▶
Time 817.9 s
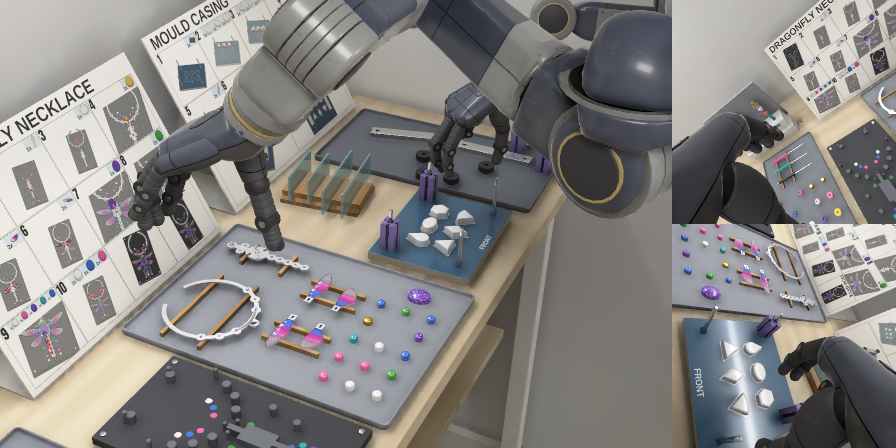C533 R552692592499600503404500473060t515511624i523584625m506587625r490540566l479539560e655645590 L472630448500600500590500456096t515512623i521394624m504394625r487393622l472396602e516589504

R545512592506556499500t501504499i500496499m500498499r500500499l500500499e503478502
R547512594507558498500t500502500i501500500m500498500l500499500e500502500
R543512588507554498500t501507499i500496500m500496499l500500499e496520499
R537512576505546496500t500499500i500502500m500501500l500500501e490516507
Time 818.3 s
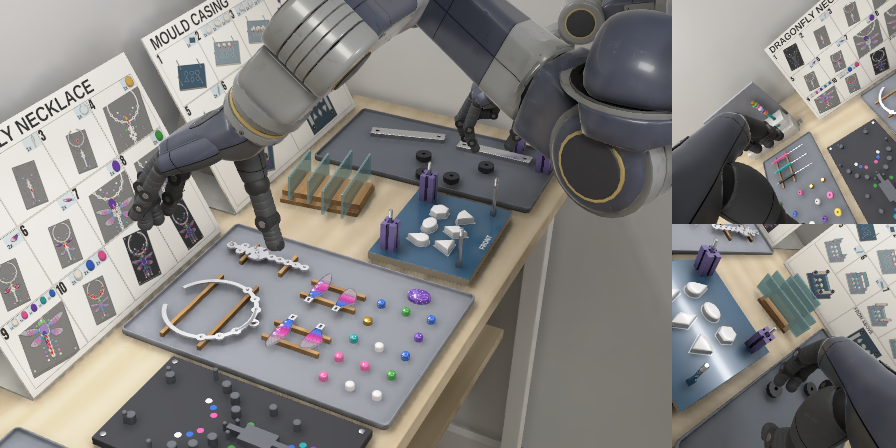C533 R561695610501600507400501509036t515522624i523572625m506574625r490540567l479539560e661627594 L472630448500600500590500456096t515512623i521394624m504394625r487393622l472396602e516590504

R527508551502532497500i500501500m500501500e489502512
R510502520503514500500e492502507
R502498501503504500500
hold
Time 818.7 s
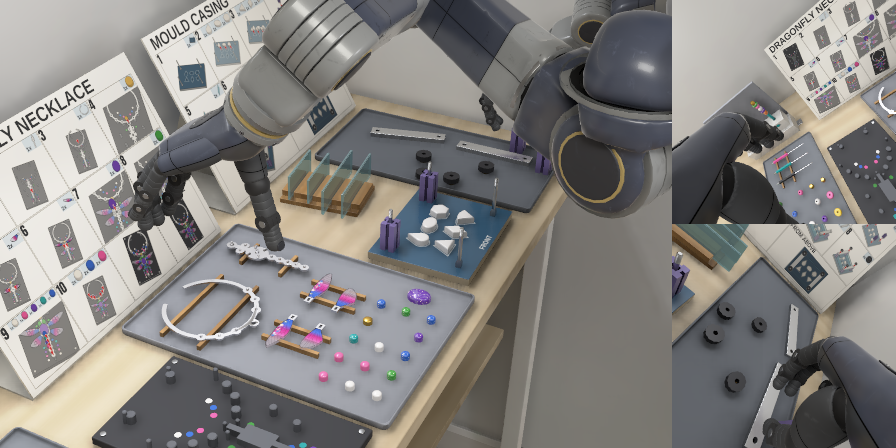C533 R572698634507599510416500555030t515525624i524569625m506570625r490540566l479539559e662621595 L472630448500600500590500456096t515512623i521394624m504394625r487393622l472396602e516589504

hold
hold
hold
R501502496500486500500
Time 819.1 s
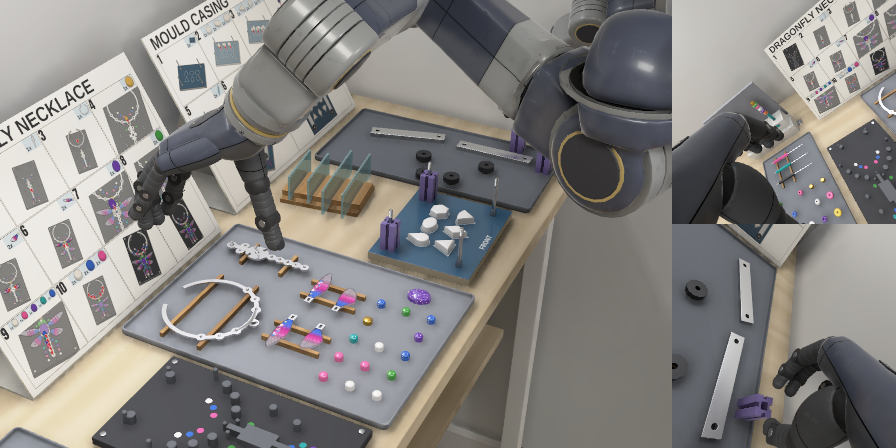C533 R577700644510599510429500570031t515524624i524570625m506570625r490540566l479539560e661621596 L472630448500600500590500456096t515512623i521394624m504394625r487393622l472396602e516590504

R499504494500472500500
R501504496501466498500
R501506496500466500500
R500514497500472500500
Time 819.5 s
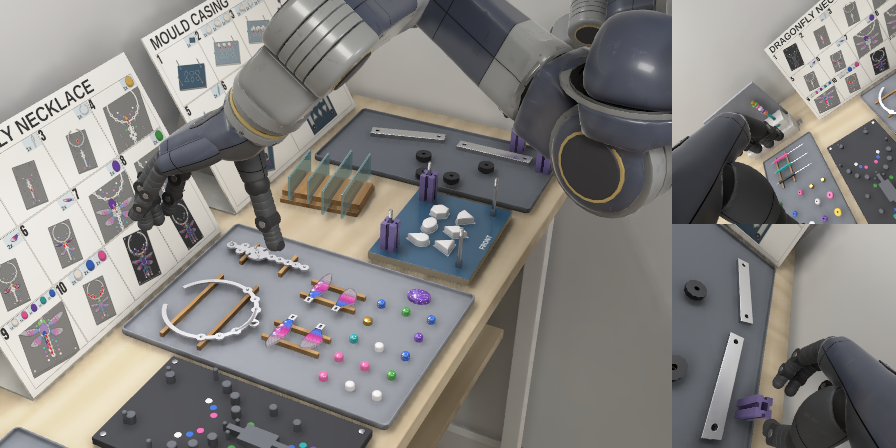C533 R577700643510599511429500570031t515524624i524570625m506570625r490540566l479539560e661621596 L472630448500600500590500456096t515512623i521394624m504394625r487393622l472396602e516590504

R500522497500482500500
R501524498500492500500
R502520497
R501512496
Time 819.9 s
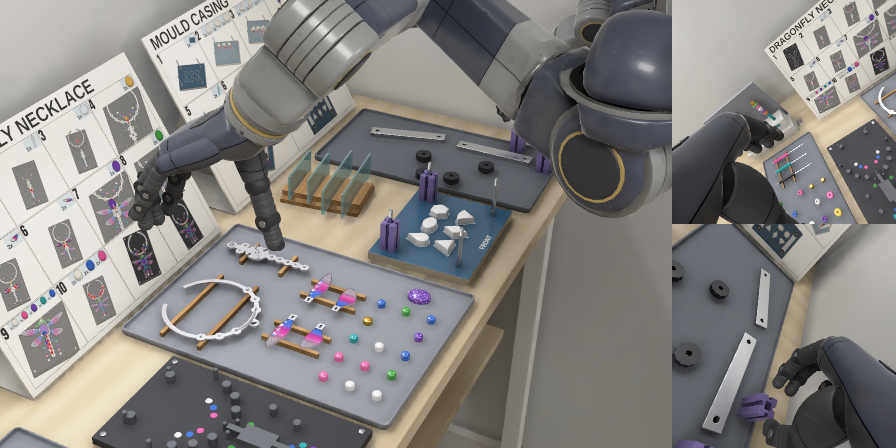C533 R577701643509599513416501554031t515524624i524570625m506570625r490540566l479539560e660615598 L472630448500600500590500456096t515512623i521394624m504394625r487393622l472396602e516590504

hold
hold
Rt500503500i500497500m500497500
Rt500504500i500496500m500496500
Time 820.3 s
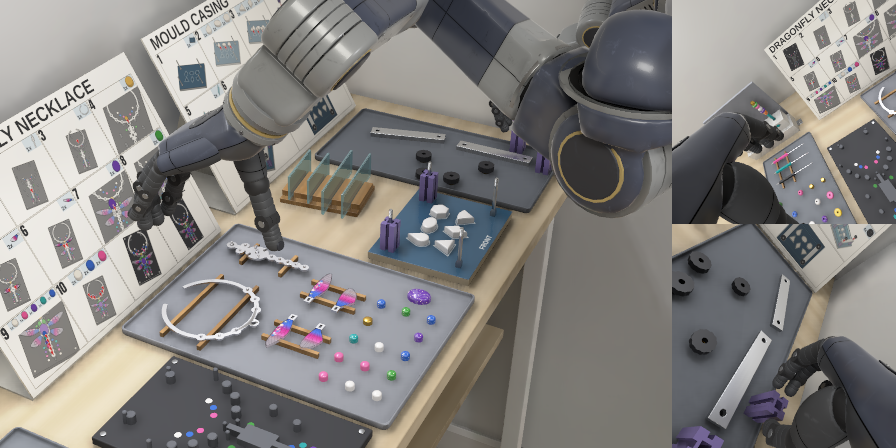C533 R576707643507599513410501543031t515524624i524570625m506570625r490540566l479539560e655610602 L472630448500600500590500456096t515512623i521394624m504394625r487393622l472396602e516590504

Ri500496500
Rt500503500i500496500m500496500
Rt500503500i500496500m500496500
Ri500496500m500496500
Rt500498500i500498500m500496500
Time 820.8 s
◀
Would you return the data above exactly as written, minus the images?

Time 817.9 s
C533 R552692592499600503404500473060t515511624i523584625m506587625r490540566l479539560e655645590 L472630448500600500590500456096t515512623i521394624m504394625r487393622l472396602e516589504

R545512592506556499500t501504499i500496499m500498499r500500499l500500499e503478502
R547512594507558498500t500502500i501500500m500498500l500499500e500502500
R543512588507554498500t501507499i500496500m500496499l500500499e496520499
R537512576505546496500t500499500i500502500m500501500l500500501e490516507
Time 818.3 s
C533 R561695610501600507400501509036t515522624i523572625m506574625r490540567l479539560e661627594 L472630448500600500590500456096t515512623i521394624m504394625r487393622l472396602e516590504

R527508551502532497500i500501500m500501500e489502512
R510502520503514500500e492502507
R502498501503504500500
hold
Time 818.7 s
C533 R572698634507599510416500555030t515525624i524569625m506570625r490540566l479539559e662621595 L472630448500600500590500456096t515512623i521394624m504394625r487393622l472396602e516589504

hold
hold
hold
R501502496500486500500
Time 819.1 s
C533 R577700644510599510429500570031t515524624i524570625m506570625r490540566l479539560e661621596 L472630448500600500590500456096t515512623i521394624m504394625r487393622l472396602e516590504

R499504494500472500500
R501504496501466498500
R501506496500466500500
R500514497500472500500
Time 819.5 s
C533 R577700643510599511429500570031t515524624i524570625m506570625r490540566l479539560e661621596 L472630448500600500590500456096t515512623i521394624m504394625r487393622l472396602e516590504

R500522497500482500500
R501524498500492500500
R502520497
R501512496
Time 819.9 s
C533 R577701643509599513416501554031t515524624i524570625m506570625r490540566l479539560e660615598 L472630448500600500590500456096t515512623i521394624m504394625r487393622l472396602e516590504

hold
hold
Rt500503500i500497500m500497500
Rt500504500i500496500m500496500
Time 820.3 s
C533 R576707643507599513410501543031t515524624i524570625m506570625r490540566l479539560e655610602 L472630448500600500590500456096t515512623i521394624m504394625r487393622l472396602e516590504

Ri500496500
Rt500503500i500496500m500496500
Rt500503500i500496500m500496500
Ri500496500m500496500
Rt500498500i500498500m500496500
Time 820.8 s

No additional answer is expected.